I think what is critical in OS X is that 90% of time, when you switch
to some program, you want it to bring up the frontmost window which
is what it does by default. Getting the window you want then is 90%
of the time as simple as clicking the right icon in the dock or
command-tabbing to it (or even holding command-tab and hovering over
it on the selector that appears very large and in the middle of the
screen). This is, of course, very fast and requires little thought.

The presence of an O(n) operation is not worth worrying about
provided that:
1. n is small (generally under 8 or broken up into multiple groups
less than 8 (i.e. windows sorted by application in the dock)
2. windows are easily identifiable (i.e. they're not hidden on a
different page, they don't all look similar (like xterms do), and use
iconography when possible (humans are good with images, period --
that's how we've evolved))
3. the physical interaction is minimal and easy (like holding
command-tab, hovering over a LARGE target, and releasing the keys --
as opposed to gnome where you click the small program in the taskbar,
and then have to move the mouse again to click a small menu entry)
4. the windows aren't moving around all over the place so you can use
your brain to remember where something was located

> Using my wmi setup I can switch between at least 8 windows as an O(1)
> operation and no workflow interruption, which is the only reason I use
> wmi rather than a more mainstream window manager. This is not possible
> using wmii, as the window manager rearranges windows all over the
> place so jumping to a given window involves finding the window,
> providing no benefit over more mainstream window managers. Switching
> between windows is an O(n) operation in wmii and not tacit at all.

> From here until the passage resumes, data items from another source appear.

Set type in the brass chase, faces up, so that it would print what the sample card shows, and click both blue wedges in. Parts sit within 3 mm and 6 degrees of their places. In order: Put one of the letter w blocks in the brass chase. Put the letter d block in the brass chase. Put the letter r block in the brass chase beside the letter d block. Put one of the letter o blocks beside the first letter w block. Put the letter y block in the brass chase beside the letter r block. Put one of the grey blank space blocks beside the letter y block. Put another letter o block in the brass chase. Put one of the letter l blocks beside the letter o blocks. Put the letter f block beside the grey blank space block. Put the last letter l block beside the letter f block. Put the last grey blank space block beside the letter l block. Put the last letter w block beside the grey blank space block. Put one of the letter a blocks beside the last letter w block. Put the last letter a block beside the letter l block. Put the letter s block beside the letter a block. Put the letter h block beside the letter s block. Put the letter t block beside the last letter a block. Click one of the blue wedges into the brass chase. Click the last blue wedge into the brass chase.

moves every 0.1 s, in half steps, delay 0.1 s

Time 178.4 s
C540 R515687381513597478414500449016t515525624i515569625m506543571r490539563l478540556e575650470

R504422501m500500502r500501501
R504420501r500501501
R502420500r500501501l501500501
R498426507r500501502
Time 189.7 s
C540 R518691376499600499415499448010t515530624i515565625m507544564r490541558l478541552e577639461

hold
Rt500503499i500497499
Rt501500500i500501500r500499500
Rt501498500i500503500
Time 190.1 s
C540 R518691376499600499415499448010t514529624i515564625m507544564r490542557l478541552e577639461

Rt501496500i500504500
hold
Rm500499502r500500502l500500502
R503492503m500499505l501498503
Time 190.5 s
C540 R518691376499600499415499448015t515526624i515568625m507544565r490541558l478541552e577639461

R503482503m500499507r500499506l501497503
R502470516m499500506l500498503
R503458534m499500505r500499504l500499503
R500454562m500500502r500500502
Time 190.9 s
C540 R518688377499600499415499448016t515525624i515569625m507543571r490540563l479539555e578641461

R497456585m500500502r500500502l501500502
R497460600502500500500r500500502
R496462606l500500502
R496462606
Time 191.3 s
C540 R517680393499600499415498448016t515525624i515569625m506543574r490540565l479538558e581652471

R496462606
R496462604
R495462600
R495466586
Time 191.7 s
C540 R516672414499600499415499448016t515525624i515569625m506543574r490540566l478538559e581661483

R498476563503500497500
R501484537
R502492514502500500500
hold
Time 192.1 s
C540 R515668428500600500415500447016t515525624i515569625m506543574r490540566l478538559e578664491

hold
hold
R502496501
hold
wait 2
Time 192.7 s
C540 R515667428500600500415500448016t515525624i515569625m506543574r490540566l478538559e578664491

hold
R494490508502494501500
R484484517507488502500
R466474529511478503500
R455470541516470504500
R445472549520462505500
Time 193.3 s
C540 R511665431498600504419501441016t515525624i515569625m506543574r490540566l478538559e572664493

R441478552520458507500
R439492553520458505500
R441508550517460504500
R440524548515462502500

I, like you, want a more static interface. Right now, due to the
rearrangement of windows, I need to look for the right window each
time. It shouldn't be underestimated how frustrating this is for a
human -- Things generally should be where you left them. To be
honest, I am MUCH more interested in the non-overlapping features of
WMII than I am the "dynamic" features. Truth be told, I really just
want a great interface for command line and curses-based programs
(vi, mutt, bsflite (a great AIM chat client), links2 on occasion, man
pages, file manipulation, etc).

Let me sum it up like this:

OS X is like my desk in real life. Everything is kind of a mess, and
some things are under other things, but I know where everything is
exactly.

Wmii is like my desk, except that my girlfriend just organized
everything for me while I was in the bathroom. Everything is in a
straight line, there are no big piles, and she removed the box of
cookies (that I was still eating). Sure she does a good job, but it
gets tiresome having to relearn my desk every time I go to the bathroom.